What I did decide to do was write some words of encouragement to my younger self and I plumped for the vague “Life is full of possibilities”. I drew a simple version of myself aged about 5 in the centre of my page and then surrounded it with triangular doodles, making the words emerge in the negative space. Simple. That was a lot of doodling though. My hand was a bit achy by the time I completed the page.

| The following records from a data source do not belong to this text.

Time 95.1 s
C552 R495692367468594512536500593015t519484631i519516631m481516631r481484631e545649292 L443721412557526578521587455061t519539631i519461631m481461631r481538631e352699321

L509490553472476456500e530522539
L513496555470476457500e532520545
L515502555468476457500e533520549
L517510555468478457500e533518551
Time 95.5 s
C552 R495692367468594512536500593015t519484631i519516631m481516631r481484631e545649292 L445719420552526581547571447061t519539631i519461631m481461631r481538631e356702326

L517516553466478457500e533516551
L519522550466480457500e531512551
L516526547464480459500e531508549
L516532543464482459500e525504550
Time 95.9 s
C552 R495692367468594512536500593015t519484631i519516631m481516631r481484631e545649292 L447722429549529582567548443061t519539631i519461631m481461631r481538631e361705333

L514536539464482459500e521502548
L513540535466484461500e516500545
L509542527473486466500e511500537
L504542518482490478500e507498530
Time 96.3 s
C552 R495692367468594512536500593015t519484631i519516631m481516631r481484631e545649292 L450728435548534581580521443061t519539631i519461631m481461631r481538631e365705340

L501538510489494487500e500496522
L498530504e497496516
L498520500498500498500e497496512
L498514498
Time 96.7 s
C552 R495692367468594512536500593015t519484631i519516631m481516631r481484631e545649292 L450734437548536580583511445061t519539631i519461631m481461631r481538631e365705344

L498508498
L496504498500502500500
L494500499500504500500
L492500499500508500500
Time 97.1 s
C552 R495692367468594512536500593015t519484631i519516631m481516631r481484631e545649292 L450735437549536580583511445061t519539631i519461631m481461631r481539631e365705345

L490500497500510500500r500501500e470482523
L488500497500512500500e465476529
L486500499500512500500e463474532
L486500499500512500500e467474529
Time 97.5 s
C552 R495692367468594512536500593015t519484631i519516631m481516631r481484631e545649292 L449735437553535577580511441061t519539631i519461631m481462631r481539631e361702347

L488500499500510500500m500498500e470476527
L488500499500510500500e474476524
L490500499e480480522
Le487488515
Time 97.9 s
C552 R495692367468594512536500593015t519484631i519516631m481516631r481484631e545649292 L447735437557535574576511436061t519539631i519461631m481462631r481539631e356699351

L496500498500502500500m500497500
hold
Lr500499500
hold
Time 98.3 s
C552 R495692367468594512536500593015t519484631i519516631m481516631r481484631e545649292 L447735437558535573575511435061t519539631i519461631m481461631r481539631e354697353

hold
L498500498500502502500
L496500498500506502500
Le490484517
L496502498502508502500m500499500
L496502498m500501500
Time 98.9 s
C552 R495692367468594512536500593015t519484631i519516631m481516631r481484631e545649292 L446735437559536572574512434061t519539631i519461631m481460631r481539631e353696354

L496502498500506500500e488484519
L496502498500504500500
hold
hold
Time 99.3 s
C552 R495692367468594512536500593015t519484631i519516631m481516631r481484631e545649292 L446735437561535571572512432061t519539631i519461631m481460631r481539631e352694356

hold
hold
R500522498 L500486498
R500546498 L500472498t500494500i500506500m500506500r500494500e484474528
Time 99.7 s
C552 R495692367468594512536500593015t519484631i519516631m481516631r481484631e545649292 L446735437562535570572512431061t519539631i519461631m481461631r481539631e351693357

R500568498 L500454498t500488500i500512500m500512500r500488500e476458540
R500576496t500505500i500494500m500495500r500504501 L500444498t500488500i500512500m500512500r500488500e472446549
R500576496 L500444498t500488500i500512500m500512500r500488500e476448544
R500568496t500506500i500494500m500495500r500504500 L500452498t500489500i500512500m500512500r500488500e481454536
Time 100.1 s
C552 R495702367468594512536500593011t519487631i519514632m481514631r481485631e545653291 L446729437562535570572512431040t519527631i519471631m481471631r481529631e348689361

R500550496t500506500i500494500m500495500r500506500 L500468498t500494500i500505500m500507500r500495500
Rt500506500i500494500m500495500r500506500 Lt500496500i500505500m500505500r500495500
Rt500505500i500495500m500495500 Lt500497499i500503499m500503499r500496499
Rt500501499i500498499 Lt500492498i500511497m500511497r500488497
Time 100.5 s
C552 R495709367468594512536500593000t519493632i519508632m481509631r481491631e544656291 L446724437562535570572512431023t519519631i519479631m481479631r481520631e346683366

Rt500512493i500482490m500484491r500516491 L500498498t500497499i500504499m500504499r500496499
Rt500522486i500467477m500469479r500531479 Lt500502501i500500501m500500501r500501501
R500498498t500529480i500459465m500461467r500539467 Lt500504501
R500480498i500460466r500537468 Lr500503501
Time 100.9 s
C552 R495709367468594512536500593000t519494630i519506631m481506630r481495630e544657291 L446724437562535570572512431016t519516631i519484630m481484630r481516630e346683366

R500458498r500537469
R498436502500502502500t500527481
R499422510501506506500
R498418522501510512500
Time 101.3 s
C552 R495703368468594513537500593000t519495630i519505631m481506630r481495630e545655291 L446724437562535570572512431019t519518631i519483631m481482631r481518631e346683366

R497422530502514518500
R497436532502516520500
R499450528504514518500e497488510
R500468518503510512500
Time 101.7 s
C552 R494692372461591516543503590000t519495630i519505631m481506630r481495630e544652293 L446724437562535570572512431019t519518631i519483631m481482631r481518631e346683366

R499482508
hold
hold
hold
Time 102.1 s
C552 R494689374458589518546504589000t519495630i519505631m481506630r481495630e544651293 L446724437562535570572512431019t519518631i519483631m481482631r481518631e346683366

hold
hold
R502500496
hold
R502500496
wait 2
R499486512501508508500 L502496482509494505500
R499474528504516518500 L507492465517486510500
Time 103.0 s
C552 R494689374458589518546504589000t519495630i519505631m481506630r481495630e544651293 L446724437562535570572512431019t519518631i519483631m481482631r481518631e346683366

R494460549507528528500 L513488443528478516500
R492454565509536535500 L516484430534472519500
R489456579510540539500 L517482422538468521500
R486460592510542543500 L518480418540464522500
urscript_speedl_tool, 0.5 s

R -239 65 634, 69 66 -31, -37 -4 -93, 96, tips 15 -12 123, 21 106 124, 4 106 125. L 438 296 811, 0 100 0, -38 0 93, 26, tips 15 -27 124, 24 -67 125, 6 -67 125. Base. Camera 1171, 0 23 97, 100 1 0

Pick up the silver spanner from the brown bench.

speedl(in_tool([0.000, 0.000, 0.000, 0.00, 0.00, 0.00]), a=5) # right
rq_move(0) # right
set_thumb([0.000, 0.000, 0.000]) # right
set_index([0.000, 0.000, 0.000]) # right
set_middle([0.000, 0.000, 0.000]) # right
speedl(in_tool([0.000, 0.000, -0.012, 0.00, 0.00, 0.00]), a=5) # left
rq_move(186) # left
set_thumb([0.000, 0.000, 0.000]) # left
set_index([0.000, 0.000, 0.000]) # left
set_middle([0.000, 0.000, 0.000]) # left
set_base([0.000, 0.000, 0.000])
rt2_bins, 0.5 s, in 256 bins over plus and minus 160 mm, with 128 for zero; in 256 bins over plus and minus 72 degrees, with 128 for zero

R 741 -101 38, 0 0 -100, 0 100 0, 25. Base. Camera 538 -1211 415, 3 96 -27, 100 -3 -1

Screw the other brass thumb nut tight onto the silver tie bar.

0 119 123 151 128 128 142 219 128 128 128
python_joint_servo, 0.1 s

This week’s Documented Life Project prompt was to trace the outline of your hand. Way back in week 10 of the project – which I think was my second week of participating in the DLP – I had actually traced my hand (and stamped my finger prints) in response to the prompt to document words that describe me. Since I had used my left hand and used words that time, I decided to use my right hand and use pictures this time. My “me time” is severely curtailed right now because the Pict family is so incredibly busy with various commitments and projects so I kept it simple with just three colours of gel pen (black, red and green – to tie into the beginning of the festive season) and I sat and doodled while watching a movie with the Pictlings. It’s a bit smudgy and messy as a result but it is what it is.